На этот раз критики были более снисходительны ко мне, когда делали свои сравнения. Они писали, что те, кто помнят Карузо в роли де Грие и кто опечален его смертью, теперь утешились, услышав, как спел эту партию я.

Сезон в «Метрополитен» закончился обычными весенними гастролями труппы в Балтиморе, Атланте и Кливленде. Вернувшись в Нью-Йорк, я слег из-за острого приступа ревматизма. В этом сезоне я спел сорок четыре спектакля, выступил в тринадцати разных операх, не считая концертов. Не могу даже припомнить теперь, когда я отдыхал в последний раз. Между тем Гатти-Казацца предложил новый контракт — на три года. И я поблагодарил самого себя за то, что не взял никакой работы на лето. С огромным облегчением сел я с семьей на пароход «Конте россо» и отправился в Неаполь. Уже два года я не был в Италии.

   ГЛАВА XXIX

Лето 1922 года ничем не было примечательно. Но именно этого я и хотел. Сначала я три недели лечился и отдыхал в Аньяно — курортном местечке поблизости от Неаполя. Там я познакомился с маэстро Эрнесто де Куртисом, автором «Вернись в Сорренто» и многих других неаполитанских песен, которые уже были в моем концертном репертуаре. Наше знакомство вскоре перешло в глубокую дружбу.

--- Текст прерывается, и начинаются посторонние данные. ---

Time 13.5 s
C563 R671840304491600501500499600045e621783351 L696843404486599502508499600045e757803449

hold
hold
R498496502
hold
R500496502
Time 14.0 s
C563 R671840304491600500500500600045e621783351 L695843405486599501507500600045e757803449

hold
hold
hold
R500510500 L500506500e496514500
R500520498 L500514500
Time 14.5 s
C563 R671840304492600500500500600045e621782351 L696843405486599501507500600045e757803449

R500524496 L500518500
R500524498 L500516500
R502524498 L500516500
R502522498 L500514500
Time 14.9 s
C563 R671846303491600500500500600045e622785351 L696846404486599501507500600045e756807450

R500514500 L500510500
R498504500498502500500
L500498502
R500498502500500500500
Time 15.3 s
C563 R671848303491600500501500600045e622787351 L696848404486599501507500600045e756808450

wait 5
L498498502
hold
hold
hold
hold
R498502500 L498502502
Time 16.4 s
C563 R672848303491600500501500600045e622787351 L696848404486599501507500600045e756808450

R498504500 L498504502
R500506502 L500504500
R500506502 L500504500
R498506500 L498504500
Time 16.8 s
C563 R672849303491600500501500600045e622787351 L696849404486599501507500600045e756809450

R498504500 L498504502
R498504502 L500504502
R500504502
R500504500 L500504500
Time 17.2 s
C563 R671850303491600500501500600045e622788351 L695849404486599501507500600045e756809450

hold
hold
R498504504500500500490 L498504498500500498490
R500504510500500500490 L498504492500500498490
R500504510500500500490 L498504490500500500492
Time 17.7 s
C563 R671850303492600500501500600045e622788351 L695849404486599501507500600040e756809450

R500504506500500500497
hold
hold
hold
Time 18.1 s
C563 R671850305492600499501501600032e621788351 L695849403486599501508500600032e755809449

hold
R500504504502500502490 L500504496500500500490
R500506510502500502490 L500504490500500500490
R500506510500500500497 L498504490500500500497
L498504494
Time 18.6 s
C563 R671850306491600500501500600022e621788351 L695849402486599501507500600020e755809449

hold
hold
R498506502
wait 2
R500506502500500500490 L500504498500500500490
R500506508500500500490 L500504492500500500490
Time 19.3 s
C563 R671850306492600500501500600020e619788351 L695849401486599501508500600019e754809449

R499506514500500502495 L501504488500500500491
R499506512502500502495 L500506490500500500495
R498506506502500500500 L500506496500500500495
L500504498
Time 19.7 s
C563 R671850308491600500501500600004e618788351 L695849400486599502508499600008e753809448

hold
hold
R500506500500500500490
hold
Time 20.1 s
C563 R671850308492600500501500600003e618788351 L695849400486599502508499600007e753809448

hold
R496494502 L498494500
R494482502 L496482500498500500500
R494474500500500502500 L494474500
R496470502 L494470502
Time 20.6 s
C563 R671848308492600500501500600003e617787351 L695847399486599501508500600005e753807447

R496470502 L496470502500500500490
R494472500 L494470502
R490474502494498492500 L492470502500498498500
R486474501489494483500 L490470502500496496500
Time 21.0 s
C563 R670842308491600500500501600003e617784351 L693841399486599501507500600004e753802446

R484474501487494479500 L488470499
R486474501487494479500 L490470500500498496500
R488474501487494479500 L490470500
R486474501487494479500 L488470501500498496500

Отдых в Аньяно вернул меня к жизни. II я приехал наконец в Реканати. Грусть и нежность охватили меня при встрече с матушкой. Мы сразу же пошли с ней помолиться на могиле отца. Летом я дал благотворительный концерт на открытом воздухе — на площади Леопарди. Во всем остальном моя жизнь в Реканати протекала по-прежнему. Я заметил, что некоторые люди держались со мной застенчиво или отчужденно, думая, должно быть, что я заважничал теперь, когда стал богатым и переехал в Нью-Йорк. Но мне нетрудно было разуверить их в этом. Я был счастлив, что снова был вместе с ними, что они относятся ко мне как к равному, играют со мной в деревянные шары в остерии или в бильярд в кафе. Самое главное, пожалуй, в этом отдыхе было то, что я успел на время совсем забыть о том большом мире, что лежал за Апеннинами.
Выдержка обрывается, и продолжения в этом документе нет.